In this section, the parts of the Linux operating system will be examined.
The Kernel
All operating systems have kernels, built around the architectural metaphor that there must be a central set of instructions to direct device hardware, surrounded by various modular layers of functionality. The Linux kernel is unique and flexible because it is also modular in nature.
Modularity is desirable because it allows developers to shed parts of the kernel they don't need to use. Typically a smaller kernel is a faster kernel, because it isn't running processes it does not need.

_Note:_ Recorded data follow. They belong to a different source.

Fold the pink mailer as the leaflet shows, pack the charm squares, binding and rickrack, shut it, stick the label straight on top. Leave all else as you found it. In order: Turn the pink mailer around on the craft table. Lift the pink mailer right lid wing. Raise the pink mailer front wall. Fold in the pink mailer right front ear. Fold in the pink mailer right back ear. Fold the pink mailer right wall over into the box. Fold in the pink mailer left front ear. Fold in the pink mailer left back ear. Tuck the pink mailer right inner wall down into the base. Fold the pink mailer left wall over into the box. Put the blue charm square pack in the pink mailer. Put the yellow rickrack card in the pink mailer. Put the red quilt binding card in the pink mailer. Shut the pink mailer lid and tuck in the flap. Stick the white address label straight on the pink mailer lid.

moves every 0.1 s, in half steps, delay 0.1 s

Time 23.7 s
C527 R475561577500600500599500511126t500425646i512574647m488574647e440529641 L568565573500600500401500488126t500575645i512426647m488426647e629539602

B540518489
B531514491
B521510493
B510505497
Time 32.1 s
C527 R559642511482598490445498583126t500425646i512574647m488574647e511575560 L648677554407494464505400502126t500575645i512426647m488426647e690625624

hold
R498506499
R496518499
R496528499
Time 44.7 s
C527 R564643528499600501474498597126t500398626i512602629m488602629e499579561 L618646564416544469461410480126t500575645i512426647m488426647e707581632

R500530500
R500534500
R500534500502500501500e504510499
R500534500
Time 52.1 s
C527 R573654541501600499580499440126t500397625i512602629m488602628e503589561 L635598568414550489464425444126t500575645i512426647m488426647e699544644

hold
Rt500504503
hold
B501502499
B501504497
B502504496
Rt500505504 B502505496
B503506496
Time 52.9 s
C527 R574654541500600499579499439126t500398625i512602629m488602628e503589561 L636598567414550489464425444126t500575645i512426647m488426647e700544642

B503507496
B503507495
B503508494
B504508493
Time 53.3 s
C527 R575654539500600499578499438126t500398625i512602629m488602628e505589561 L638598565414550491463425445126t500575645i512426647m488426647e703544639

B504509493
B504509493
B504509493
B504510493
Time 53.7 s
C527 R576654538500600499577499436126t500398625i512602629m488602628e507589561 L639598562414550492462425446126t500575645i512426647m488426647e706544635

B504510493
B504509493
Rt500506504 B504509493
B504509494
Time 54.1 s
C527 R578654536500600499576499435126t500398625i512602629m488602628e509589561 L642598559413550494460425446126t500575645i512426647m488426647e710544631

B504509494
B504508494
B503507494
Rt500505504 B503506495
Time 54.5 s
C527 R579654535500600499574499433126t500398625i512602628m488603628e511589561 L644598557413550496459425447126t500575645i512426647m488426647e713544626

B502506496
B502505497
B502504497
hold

If a device developer wants a version of Linux to run on a cell phone, she does not need the kernel functionality that deals with disk drives, Ethernet devices, or big monitor screens. She can pull out those pieces (and others), leaving just the optimized kernel to use for the phone.
The kernel of the Window operating system (which few people outside of Microsoft are allowed to look at without paying for the privilege) is a solidly connected piece of code, unable to be easily broken up into pieces. It is difficult (if not impossible) to pare down the Windows kernel to fit on a phone.
This modularity is significant to the success of Linux. The ability to scale down (or up) to meet the needs of a specific platform is a big advantage over other operating systems constrained to just a few possible platforms.
Modularity also effects stability and security as well. If one piece of the kernel code happens to fail, the rest of the kernel will not crash. Similarly, an illicit attack on one part of the kernel (or the rest of the operating system) might hamper that part of the code, but should not compromise the security of the whole device.
The Operating System
Developers need special tools (like the compilers and command lines found in GNU) to write applications that can talk to the kernel. They also need tools and applications to make it easy for outside applications to access the kernel after the application is written and installed.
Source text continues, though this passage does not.